Ухватить конкретность настоящего момента - это одна из постоянных тенденций, которая, начиная с Флобера, отметит эволюцию романа: она достигнет своего апогея, обретет подлинный памятник в Улиссе Джеймса Джойса, который примерно на девятистах страницах описывает восемнадцать часов из жизни; Блум останавливается на улице с Маккой: всего за одну секунду между двумя репликами, следующими одна за другой, происходят бесчисленные события: внутренний монолог Блума; его жесты (рука в кармане, он трогает конверт любовного письма); все, что он видит (дама садится в карету, показывая при этом свои ноги и т.д.); все, что он слышит; все, что он чувствует. Одна секунда настоящего времени становится у Джойса крохотной бесконечностью.
5
В искусстве эпическом и в искусстве драматическом страсть к конкретности проявляется с неодинаковой силой; свидетельство тому их различное отношение к прозе. Эпическое искусство отказывается от стихов в XVI веке, в XVII веке и, таким образом, становится новым искусством: романом. Драматическая литература переходит от стихов к прозе позднее и гораздо медленнее. Опера еще позднее, на рубеже XIX и XX веков с Шарпантье (Луиза, 1900), с Дебюсси (Пеллеас и Мелисанда, 1902, впрочем написанная на основе сильно стилизованной поэтической прозы) и с Яначеком (Енуфа, написанная между 1896 и 1902 годами). Этот композитор - создатель, на мой взгляд, самой важной оперной эстетики эпохи модерна. Я говорю "на мой взгляд", потому что не хочу скрывать своих личных чувств по отношению к нему. При этом я не думаю, что ошибаюсь, ибо Яначек совершил огромный подвиг: он открыл для оперы новый мир, мир прозы. Я не хочу сказать, что в этом он был единственный (Берг в Воццеке, 1925, которого он, впрочем, страстно защищал, и даже Пуленк в Человеческом голосе, 1959, близки ему), но он шел к своей цели особенно последовательно в течение тридцати лет, создав пять главных произведений, которые не забудутся: Енуфа; Катя Кабанова, 1921; Приключения лисички-плутовки, 1924; Средство Макропулоса, 1926; Из мертвого дома, 1928.

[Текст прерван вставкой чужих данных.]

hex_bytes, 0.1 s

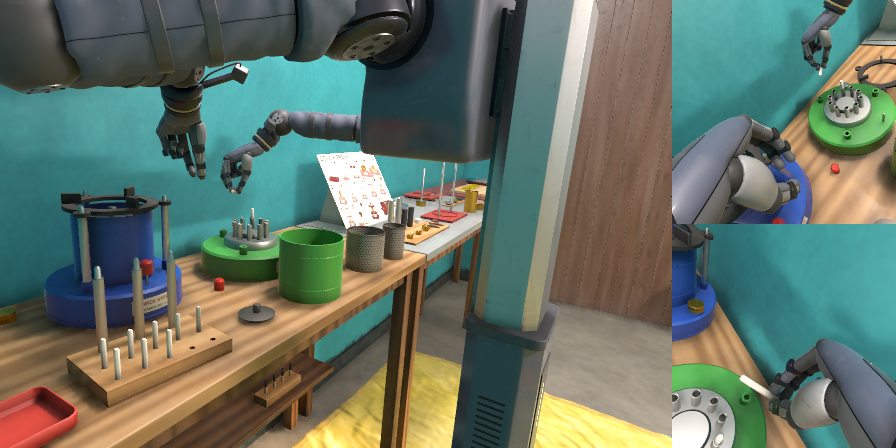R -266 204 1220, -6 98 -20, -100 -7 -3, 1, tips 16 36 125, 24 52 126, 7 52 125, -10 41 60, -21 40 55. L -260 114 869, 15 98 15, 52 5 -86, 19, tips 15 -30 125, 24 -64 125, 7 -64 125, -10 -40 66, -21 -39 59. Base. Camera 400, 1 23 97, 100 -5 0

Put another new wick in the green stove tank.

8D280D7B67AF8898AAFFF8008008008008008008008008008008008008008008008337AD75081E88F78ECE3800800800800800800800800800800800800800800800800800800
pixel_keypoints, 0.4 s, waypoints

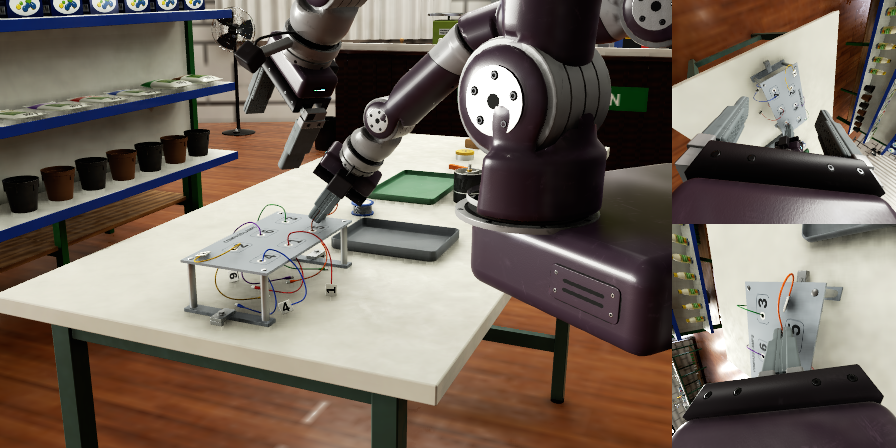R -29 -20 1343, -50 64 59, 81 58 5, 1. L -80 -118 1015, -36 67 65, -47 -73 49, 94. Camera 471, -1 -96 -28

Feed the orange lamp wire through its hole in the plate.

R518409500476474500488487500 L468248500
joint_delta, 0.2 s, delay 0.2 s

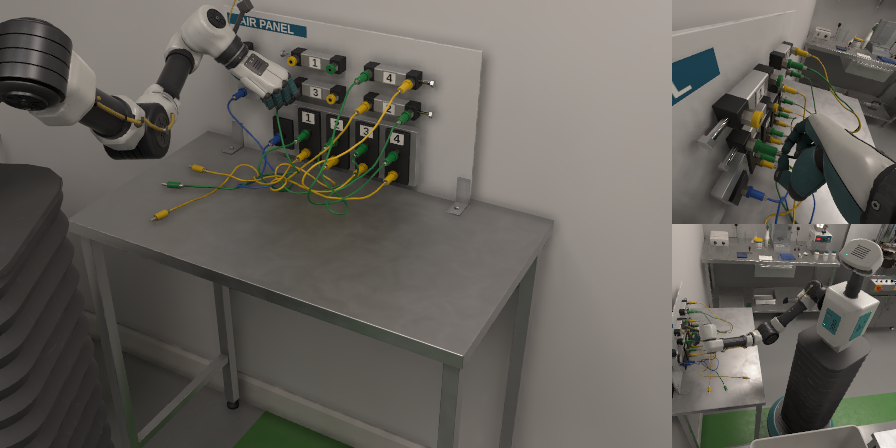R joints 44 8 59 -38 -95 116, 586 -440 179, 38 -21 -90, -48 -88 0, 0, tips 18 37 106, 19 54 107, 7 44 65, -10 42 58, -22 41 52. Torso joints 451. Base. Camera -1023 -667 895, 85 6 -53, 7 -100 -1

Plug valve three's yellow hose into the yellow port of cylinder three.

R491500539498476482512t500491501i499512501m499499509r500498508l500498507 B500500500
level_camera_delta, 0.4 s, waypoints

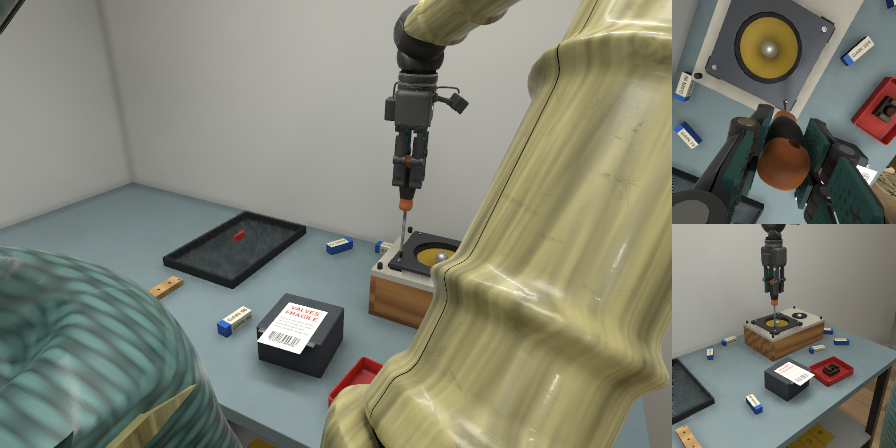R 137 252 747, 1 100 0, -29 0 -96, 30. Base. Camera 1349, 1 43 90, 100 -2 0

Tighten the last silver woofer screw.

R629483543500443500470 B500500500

Я сказал, что он открыл мир прозы, поскольку проза является не только формой повествования, отличного от стихов, но и гранью реальности, гранью повседневной, мимолетной, конкретной и противостоящей мифу. И здесь мы затрагиваем самое глубокое убеждение романиста: ничто так не скрыто, как проза жизни; всякий человек постоянно пытается превратить свою жизнь в миф, старается, иначе говоря, переложить ее на стихи, завуалировать ее стихами (плохими стихами). Если роман - искусство, а не только "литературный жанр", это потому, что открытие прозы является его онтологической миссией, которую ни один другой вид искусства, кроме него, не может целиком взять на себя.
На пути романа к тайне прозы, к красоте прозы (ибо, будучи искусством, роман открывает прозу как красоту) Флобер совершил огромный шаг вперед. В истории оперы полвека спустя Яначек совершил революцию сродни флоберовской. Но если в романе она кажется нам совершенно естественной (как если бы сцена между Эммой и Родольфом на фоне земледельческой выставки была бы записана в генах романа как почти неминуемая возможность), в опере она является гораздо более шокирующей, смелой, неожиданной: она противоречит принципу ирреализма и предельной стилизации, которые казались неотделимыми от самой сути оперы.